The white conjugated polymer emitter was also used in a new type of optoelectronic device, the organic light emitting transistor (OLET). The white OLET combines both phosphorescent PLED and a transistor with a highly capacitive electrolyte dielectric material. By varying the gate potential, the luminance of the white OLET could be modified from 0.1 to 10,000 cd/m2. This work reveals the possibility of achieving a cost-effective active matrix display based on solution processed materials and a simple device structure.
Next, the organometal halide perovskite emitter is introduced. In one application, it was used to demonstrate a light emitting touch-responsive device (LETD) which could provide instantaneous visualization of pressure mapping. The new LETD incorporates perovskite-polymer composite film as the emitter and a flexible AgNW-polyurethane as the top electrode. The perovskite LETD emitted an intense green luminescence when a local pressure was applied on the AgNW-polyurethane due to the formation of a Schottky contact between the AgNW and the perovskite emissive layer. The fabrication of the perovskite LETD was simple and based on an all-solution processed procedure.
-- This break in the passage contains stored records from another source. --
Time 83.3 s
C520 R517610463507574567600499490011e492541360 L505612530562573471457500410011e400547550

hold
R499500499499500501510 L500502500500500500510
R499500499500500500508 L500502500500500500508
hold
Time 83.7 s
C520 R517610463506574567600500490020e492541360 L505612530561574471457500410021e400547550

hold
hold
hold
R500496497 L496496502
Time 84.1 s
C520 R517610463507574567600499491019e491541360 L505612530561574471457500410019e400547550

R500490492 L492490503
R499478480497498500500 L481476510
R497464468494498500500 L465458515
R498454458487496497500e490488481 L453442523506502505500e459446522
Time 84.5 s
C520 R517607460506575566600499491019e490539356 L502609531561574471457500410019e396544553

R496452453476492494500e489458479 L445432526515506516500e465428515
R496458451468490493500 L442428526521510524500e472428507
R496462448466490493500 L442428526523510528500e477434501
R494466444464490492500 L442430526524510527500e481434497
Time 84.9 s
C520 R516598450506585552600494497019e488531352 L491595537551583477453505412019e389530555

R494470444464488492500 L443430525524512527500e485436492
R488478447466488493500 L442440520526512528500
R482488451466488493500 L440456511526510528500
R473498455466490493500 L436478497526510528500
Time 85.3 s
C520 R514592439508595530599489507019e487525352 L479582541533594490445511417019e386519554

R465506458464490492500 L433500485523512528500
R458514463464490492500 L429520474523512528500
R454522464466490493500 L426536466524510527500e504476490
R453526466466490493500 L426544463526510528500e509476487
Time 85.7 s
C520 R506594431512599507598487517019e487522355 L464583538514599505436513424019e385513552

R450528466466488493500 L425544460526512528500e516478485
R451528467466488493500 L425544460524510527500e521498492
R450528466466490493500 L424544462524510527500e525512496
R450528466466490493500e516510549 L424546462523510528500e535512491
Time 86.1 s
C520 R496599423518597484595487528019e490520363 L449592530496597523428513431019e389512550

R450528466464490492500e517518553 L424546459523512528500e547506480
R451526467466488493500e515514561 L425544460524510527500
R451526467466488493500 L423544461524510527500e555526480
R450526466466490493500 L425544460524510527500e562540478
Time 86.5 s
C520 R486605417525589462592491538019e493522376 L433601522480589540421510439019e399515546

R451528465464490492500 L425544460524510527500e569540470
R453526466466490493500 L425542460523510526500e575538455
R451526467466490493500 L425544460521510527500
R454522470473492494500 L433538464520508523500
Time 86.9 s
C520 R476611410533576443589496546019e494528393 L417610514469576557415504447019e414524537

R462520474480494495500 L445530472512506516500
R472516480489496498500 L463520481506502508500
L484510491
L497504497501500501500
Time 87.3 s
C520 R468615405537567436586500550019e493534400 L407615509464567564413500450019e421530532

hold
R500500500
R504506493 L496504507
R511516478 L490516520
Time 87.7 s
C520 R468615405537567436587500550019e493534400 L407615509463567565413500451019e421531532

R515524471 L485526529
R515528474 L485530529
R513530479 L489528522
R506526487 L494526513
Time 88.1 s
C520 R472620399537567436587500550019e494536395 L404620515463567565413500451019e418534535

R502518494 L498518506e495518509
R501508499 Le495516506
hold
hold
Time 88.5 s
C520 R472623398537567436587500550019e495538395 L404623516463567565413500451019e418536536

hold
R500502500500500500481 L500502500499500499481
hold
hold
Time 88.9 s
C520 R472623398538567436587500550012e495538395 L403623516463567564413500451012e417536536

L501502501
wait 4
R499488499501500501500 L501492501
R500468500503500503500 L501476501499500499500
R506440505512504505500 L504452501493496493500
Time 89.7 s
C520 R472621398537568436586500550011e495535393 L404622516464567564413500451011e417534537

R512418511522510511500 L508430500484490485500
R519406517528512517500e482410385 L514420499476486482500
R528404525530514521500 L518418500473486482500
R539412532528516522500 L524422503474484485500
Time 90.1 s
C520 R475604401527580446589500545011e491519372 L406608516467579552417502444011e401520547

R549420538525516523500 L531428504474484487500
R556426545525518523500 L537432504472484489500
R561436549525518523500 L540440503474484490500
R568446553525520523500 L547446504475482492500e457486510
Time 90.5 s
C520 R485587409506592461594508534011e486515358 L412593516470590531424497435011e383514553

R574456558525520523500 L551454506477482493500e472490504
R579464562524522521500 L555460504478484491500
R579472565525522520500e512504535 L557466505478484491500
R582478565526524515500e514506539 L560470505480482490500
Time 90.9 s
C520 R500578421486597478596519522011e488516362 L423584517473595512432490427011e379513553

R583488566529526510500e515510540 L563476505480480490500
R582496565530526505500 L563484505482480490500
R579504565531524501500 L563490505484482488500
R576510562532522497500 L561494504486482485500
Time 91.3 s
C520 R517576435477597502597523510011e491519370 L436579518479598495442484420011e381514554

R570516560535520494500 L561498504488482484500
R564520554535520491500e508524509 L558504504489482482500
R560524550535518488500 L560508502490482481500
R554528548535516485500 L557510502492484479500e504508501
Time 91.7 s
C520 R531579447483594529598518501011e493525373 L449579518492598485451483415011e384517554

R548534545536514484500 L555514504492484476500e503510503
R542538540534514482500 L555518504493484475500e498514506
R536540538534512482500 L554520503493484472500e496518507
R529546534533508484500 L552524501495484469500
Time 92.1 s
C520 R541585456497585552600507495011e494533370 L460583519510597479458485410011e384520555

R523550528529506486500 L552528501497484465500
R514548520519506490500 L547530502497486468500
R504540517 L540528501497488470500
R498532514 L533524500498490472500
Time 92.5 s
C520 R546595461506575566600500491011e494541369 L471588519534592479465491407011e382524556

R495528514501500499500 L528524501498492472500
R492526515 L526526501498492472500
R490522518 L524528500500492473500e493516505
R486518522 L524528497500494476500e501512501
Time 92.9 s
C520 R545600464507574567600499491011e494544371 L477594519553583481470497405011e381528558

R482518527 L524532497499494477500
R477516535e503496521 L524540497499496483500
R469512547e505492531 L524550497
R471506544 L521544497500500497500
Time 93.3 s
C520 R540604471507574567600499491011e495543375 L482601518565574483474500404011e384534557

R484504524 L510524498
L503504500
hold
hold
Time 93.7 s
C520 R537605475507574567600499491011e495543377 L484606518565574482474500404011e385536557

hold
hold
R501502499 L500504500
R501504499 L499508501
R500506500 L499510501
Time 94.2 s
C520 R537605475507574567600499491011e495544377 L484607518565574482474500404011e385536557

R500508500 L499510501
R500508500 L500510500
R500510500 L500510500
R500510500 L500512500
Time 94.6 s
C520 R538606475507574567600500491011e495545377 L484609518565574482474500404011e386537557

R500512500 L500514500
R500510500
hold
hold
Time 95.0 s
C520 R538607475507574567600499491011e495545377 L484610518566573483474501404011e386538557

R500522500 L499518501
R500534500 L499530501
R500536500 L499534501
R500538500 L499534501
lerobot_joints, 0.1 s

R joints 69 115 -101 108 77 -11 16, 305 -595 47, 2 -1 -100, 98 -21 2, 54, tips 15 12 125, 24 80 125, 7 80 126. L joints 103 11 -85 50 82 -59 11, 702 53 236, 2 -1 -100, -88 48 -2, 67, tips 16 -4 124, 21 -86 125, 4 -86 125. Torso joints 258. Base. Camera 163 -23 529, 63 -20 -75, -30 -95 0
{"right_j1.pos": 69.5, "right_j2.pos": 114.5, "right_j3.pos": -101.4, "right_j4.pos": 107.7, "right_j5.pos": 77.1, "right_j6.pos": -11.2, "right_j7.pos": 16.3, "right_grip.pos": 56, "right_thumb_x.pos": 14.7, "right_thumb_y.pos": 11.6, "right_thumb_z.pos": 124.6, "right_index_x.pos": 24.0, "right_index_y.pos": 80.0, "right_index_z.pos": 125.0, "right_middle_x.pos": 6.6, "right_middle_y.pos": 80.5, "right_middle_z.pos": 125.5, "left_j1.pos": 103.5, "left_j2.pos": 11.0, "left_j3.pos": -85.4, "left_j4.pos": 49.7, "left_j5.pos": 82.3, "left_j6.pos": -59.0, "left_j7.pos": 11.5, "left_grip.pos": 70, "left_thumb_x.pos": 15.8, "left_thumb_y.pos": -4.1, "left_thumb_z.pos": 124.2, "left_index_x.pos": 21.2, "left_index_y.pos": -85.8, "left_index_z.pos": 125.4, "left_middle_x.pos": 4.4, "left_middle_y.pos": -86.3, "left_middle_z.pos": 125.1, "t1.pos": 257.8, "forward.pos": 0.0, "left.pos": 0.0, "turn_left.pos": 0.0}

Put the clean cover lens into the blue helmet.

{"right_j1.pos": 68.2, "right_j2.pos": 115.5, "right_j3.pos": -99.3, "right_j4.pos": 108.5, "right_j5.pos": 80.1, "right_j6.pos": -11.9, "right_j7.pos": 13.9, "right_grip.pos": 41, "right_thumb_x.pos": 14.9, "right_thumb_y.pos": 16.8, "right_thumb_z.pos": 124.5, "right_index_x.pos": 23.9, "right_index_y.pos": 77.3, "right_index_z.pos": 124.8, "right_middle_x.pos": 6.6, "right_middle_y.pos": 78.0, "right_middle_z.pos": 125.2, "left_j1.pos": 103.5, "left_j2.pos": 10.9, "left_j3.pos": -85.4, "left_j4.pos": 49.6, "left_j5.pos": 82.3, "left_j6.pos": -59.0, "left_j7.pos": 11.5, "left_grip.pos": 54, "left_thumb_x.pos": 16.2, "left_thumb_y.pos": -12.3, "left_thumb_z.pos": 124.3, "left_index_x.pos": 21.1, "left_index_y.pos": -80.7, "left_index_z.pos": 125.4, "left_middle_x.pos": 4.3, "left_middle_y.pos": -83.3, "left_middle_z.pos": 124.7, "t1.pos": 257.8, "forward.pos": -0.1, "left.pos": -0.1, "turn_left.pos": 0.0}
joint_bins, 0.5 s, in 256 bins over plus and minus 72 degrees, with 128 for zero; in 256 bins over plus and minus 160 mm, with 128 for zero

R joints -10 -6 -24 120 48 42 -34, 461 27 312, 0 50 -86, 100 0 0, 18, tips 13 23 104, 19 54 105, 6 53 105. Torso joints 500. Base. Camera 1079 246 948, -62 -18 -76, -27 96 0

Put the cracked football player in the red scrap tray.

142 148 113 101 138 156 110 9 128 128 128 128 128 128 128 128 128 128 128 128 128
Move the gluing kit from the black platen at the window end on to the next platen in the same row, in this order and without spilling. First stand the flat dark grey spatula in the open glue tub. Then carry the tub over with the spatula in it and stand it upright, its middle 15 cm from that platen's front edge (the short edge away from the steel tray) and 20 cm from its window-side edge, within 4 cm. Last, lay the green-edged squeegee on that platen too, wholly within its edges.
I also used the perovskite emitter to achieve a stretchable perovskite light emitting diode (PeLED). The PeLED integrates an intrinsically stretchable perovskite emissive layer and a stretchable AgNW-polyurethane composite electrode. The stretchable perovskite emissive layer incorporates polyethylene glycol diacrylate (PEG), siliconized acrylate (PDMS) and methylammonium lead bromide. The PEG polymer helps to control the perovskite grain size and achieve a uniform perovskite grain film, while the PDMS polymer serves as the elastic connection that holds the film together and provides stretchability to the film. The composite electrode, AgNW-polyurethane, provides high transparency, high conductivity, and high stretchability. With these elements combined, the PeLED could be stretched up to 60% strain while displaying a green electroluminescence.
Both conjugated polymer emitters and organometal halide perovskite emitters have been successfully demonstrated in various light applications as a proof of concept. A highly efficient PLED was achieved by employing nanoparticles in the substrate to scatter the trapped light into the air. In addition, by adjusting the three-terminal system to a suitable bias condition, the device luminance increased drastically due to the balance of electrons and holes in the OLET device. A robust and stable perovskite emissive layer was achieved by incorporating a PEO polymer, and an LETD was created that enables instantaneous pressure mapping. By adding an elastic polymer into the perovskite, a stretchable PeLED was also demonstrated. The results verify the potential of both conjugated polymer emitters and perovskite emitters for large-scale, low-cost lighting applications and for commercial use.